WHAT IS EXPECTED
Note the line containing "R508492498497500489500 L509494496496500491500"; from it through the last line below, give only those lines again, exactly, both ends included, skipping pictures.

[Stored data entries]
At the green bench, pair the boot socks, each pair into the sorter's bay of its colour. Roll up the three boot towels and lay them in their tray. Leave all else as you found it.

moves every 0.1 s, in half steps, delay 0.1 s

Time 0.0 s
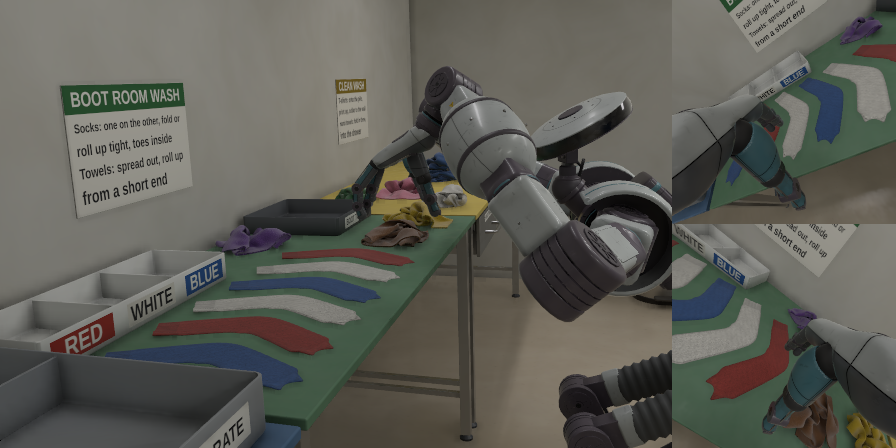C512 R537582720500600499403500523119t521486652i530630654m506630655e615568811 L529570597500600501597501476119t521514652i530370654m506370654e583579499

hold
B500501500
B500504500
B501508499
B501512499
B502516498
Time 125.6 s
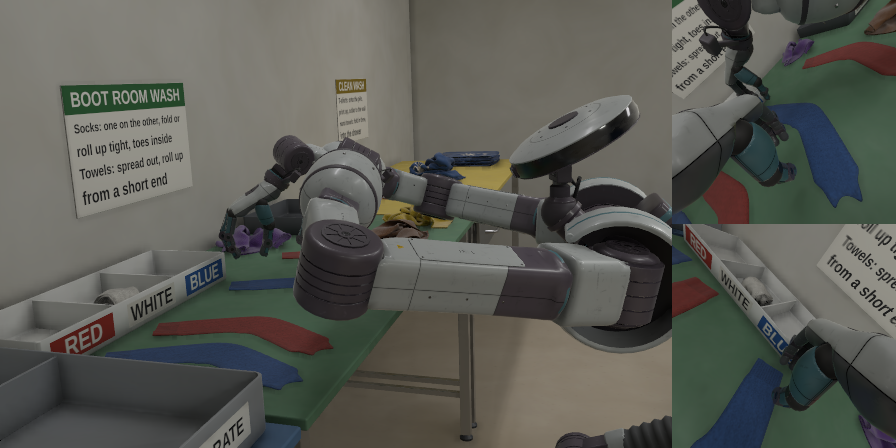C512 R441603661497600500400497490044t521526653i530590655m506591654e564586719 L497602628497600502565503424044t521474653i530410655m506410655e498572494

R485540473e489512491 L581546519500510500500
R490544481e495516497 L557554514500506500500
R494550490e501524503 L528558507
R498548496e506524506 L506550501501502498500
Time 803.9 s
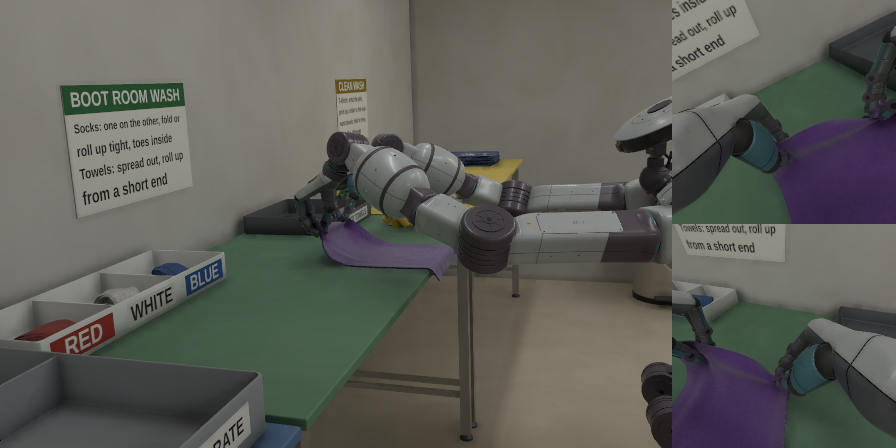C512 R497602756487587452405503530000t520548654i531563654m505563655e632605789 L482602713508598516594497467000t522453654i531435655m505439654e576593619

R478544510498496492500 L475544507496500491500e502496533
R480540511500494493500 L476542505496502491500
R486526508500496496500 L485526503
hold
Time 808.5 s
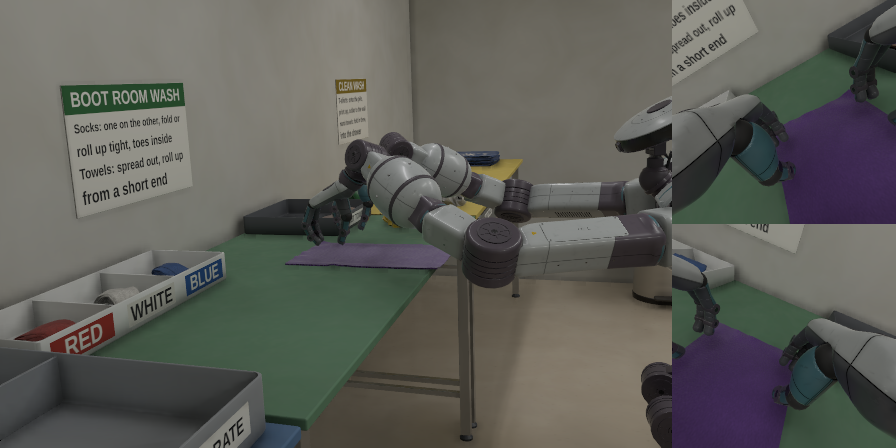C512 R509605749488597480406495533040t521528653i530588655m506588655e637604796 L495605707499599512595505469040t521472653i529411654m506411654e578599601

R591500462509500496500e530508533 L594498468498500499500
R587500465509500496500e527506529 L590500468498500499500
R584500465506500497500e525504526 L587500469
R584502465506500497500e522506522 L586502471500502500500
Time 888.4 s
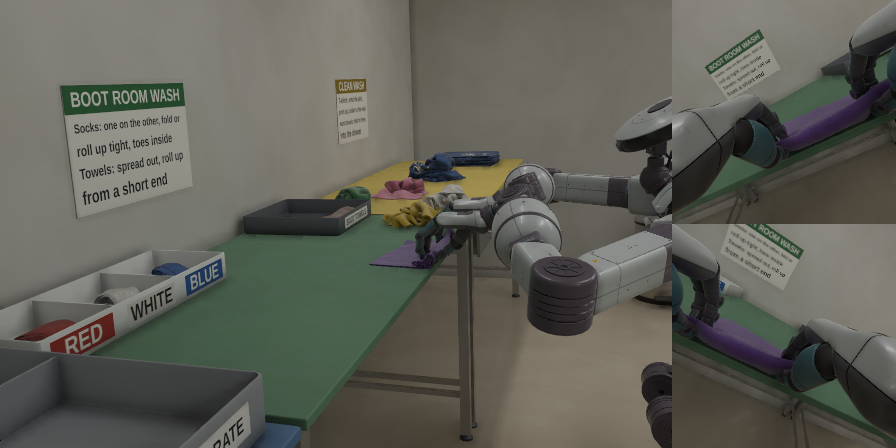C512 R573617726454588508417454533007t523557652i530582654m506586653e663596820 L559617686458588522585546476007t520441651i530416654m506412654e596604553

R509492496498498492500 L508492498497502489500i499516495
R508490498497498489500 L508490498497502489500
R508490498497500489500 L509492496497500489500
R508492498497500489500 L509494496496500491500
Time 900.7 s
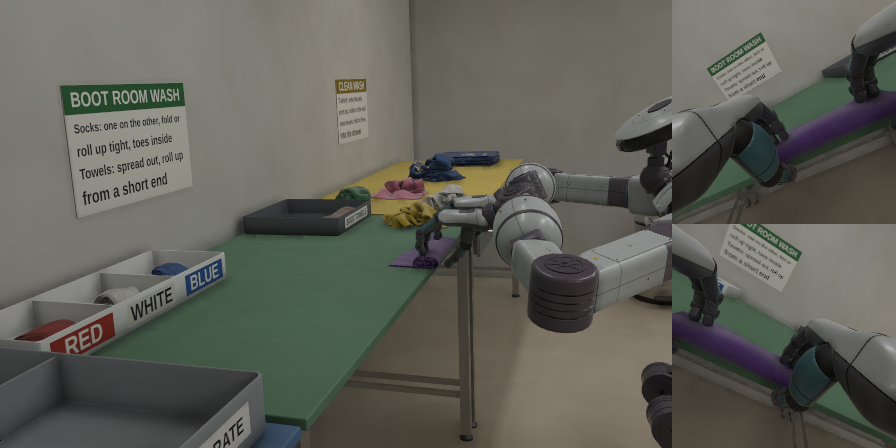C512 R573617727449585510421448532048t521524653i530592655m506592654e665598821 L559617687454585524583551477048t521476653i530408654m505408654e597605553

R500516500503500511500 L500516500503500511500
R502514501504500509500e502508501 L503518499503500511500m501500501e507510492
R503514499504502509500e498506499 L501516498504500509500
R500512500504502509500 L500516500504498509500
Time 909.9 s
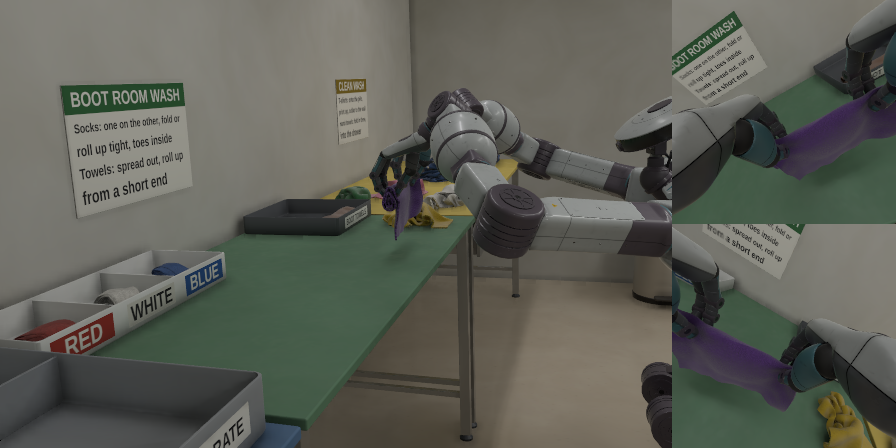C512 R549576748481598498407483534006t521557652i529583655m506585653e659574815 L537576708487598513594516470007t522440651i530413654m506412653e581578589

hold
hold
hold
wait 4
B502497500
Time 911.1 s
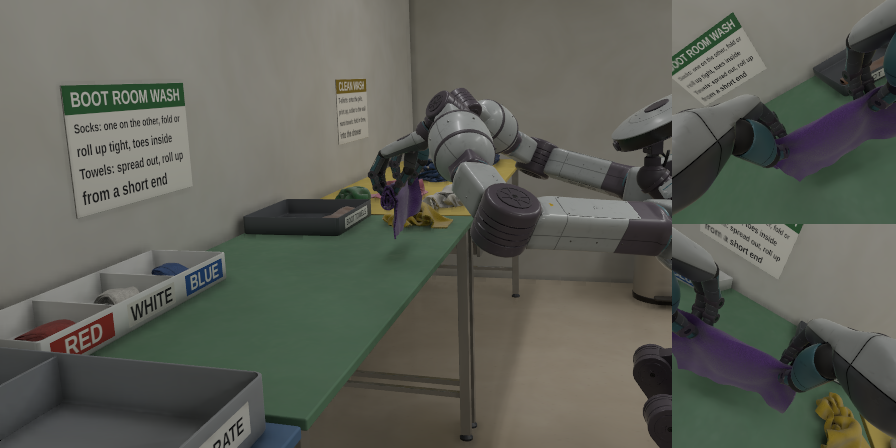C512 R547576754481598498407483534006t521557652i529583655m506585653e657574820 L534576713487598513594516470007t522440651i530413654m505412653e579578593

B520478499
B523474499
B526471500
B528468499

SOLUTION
R508492498497500489500 L509494496496500491500
Time 900.7 s
C512 R573617727449585510421448532048t521524653i530592655m506592654e665598821 L559617687454585524583551477048t521476653i530408654m505408654e597605553

R500516500503500511500 L500516500503500511500
R502514501504500509500e502508501 L503518499503500511500m501500501e507510492
R503514499504502509500e498506499 L501516498504500509500
R500512500504502509500 L500516500504498509500
Time 909.9 s
C512 R549576748481598498407483534006t521557652i529583655m506585653e659574815 L537576708487598513594516470007t522440651i530413654m506412653e581578589

hold
hold
hold
wait 4
B502497500
Time 911.1 s
C512 R547576754481598498407483534006t521557652i529583655m506585653e657574820 L534576713487598513594516470007t522440651i530413654m505412653e579578593

B520478499
B523474499
B526471500
B528468499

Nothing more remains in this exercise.